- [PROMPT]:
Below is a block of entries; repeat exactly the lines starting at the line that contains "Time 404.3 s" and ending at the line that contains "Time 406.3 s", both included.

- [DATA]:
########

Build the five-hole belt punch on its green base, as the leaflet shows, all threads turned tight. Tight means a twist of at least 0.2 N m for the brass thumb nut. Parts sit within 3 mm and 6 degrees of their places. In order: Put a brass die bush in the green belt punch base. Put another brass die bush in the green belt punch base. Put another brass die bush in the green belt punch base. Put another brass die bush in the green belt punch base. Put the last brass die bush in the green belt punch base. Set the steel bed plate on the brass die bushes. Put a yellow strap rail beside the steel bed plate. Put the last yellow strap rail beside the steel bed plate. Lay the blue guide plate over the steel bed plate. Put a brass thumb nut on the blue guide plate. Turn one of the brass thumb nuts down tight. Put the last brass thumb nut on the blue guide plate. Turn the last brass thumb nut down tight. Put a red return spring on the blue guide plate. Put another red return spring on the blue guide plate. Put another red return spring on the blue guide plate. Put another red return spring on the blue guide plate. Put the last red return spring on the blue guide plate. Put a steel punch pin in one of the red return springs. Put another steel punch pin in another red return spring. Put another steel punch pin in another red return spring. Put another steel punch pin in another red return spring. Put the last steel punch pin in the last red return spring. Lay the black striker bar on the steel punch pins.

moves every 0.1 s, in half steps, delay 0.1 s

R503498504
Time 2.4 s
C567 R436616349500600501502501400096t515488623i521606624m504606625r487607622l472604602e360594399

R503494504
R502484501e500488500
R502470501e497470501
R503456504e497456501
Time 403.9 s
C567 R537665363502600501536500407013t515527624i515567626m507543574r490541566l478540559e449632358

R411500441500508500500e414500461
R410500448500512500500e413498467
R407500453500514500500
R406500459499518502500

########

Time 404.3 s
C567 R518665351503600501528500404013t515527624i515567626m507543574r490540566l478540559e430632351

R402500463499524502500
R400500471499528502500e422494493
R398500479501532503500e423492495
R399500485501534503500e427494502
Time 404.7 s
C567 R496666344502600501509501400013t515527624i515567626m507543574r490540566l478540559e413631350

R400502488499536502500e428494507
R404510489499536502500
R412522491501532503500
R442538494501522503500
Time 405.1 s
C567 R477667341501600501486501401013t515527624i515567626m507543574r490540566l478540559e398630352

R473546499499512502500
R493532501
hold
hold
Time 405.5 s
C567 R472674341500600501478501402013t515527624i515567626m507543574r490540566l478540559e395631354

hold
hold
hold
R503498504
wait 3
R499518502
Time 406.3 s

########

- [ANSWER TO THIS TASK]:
Time 404.3 s
C567 R518665351503600501528500404013t515527624i515567626m507543574r490540566l478540559e430632351

R402500463499524502500
R400500471499528502500e422494493
R398500479501532503500e423492495
R399500485501534503500e427494502
Time 404.7 s
C567 R496666344502600501509501400013t515527624i515567626m507543574r490540566l478540559e413631350

R400502488499536502500e428494507
R404510489499536502500
R412522491501532503500
R442538494501522503500
Time 405.1 s
C567 R477667341501600501486501401013t515527624i515567626m507543574r490540566l478540559e398630352

R473546499499512502500
R493532501
hold
hold
Time 405.5 s
C567 R472674341500600501478501402013t515527624i515567626m507543574r490540566l478540559e395631354

hold
hold
hold
R503498504
wait 3
R499518502
Time 406.3 s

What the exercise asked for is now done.